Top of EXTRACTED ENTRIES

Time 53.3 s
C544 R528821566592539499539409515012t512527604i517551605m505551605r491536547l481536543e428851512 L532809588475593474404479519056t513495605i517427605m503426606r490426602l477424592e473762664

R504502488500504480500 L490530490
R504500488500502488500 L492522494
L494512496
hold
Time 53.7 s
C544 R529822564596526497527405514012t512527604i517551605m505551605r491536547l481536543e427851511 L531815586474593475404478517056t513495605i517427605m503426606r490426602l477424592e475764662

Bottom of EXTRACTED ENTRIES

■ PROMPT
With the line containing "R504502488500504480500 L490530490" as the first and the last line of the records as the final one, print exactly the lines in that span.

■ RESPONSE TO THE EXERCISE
R504502488500504480500 L490530490
R504500488500502488500 L492522494
L494512496
hold
Time 53.7 s
C544 R529822564596526497527405514012t512527604i517551605m505551605r491536547l481536543e427851511 L531815586474593475404478517056t513495605i517427605m503426606r490426602l477424592e475764662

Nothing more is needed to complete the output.